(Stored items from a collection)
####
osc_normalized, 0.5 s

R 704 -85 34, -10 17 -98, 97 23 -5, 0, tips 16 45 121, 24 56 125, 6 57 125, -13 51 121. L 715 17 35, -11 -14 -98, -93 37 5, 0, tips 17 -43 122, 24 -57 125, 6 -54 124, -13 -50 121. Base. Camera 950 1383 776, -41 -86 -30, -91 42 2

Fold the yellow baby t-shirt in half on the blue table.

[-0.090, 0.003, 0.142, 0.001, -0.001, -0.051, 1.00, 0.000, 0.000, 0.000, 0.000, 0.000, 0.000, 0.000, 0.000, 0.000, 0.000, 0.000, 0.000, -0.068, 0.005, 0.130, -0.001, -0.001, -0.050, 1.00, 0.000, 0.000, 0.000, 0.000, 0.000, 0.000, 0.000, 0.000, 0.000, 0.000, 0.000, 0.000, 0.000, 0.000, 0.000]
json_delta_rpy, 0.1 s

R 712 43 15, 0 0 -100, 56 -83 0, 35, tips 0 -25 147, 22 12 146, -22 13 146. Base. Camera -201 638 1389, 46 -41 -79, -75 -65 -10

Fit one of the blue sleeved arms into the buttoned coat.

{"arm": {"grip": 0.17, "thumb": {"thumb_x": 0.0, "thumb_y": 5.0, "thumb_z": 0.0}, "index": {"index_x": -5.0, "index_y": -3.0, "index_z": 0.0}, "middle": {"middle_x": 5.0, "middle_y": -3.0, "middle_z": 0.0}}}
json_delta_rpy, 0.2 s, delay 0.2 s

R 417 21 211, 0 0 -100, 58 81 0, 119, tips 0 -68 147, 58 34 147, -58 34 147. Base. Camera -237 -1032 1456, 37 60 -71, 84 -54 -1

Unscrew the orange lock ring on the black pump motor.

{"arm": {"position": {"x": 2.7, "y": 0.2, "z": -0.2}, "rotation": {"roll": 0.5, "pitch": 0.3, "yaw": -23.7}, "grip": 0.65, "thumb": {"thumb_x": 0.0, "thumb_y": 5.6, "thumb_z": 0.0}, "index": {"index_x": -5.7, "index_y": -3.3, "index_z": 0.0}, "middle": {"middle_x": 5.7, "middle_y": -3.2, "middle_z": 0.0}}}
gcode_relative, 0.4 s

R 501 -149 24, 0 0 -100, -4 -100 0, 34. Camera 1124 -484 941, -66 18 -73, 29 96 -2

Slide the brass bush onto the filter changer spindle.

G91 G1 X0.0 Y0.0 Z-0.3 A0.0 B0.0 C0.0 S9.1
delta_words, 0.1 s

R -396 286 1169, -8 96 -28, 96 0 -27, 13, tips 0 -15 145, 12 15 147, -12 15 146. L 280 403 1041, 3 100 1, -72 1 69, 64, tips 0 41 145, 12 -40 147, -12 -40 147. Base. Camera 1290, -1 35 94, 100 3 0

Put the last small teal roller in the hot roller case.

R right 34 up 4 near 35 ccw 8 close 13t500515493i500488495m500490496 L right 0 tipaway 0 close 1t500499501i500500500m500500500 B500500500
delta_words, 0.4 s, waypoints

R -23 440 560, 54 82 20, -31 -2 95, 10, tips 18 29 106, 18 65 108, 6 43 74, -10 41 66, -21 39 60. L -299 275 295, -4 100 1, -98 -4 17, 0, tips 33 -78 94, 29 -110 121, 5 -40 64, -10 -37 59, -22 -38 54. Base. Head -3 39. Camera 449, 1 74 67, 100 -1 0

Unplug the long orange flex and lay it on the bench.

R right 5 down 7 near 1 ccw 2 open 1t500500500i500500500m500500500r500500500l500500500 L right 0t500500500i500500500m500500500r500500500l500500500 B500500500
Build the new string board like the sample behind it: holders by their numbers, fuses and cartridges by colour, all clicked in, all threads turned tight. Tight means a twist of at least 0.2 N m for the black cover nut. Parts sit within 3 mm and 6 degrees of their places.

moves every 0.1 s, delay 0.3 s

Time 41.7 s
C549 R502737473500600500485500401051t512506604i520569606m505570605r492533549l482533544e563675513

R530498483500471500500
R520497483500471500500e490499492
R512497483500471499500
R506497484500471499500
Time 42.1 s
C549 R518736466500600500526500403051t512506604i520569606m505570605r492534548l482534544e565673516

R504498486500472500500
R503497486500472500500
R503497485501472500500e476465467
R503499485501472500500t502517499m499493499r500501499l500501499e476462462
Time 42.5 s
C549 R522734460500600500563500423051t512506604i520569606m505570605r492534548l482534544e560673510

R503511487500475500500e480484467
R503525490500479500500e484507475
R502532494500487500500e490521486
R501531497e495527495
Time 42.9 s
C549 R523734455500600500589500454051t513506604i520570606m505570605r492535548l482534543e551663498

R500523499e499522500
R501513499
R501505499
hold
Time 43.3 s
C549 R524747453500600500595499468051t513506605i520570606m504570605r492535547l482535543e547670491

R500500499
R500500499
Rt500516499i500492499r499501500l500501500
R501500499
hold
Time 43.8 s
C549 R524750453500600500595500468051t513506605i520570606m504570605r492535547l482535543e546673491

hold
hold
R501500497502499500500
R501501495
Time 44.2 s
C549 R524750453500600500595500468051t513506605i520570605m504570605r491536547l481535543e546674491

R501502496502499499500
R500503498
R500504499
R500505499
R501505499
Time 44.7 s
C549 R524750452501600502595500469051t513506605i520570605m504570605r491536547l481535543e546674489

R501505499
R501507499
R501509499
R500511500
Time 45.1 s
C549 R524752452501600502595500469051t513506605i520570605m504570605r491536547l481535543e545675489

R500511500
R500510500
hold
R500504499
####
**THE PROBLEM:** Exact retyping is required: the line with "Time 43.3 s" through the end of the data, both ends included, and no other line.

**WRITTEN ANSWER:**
Time 43.3 s
C549 R524747453500600500595499468051t513506605i520570606m504570605r492535547l482535543e547670491

R500500499
R500500499
Rt500516499i500492499r499501500l500501500
R501500499
hold
Time 43.8 s
C549 R524750453500600500595500468051t513506605i520570606m504570605r492535547l482535543e546673491

hold
hold
R501500497502499500500
R501501495
Time 44.2 s
C549 R524750453500600500595500468051t513506605i520570605m504570605r491536547l481535543e546674491

R501502496502499499500
R500503498
R500504499
R500505499
R501505499
Time 44.7 s
C549 R524750452501600502595500469051t513506605i520570605m504570605r491536547l481535543e546674489

R501505499
R501507499
R501509499
R500511500
Time 45.1 s
C549 R524752452501600502595500469051t513506605i520570605m504570605r491536547l481535543e545675489

R500511500
R500510500
hold
R500504499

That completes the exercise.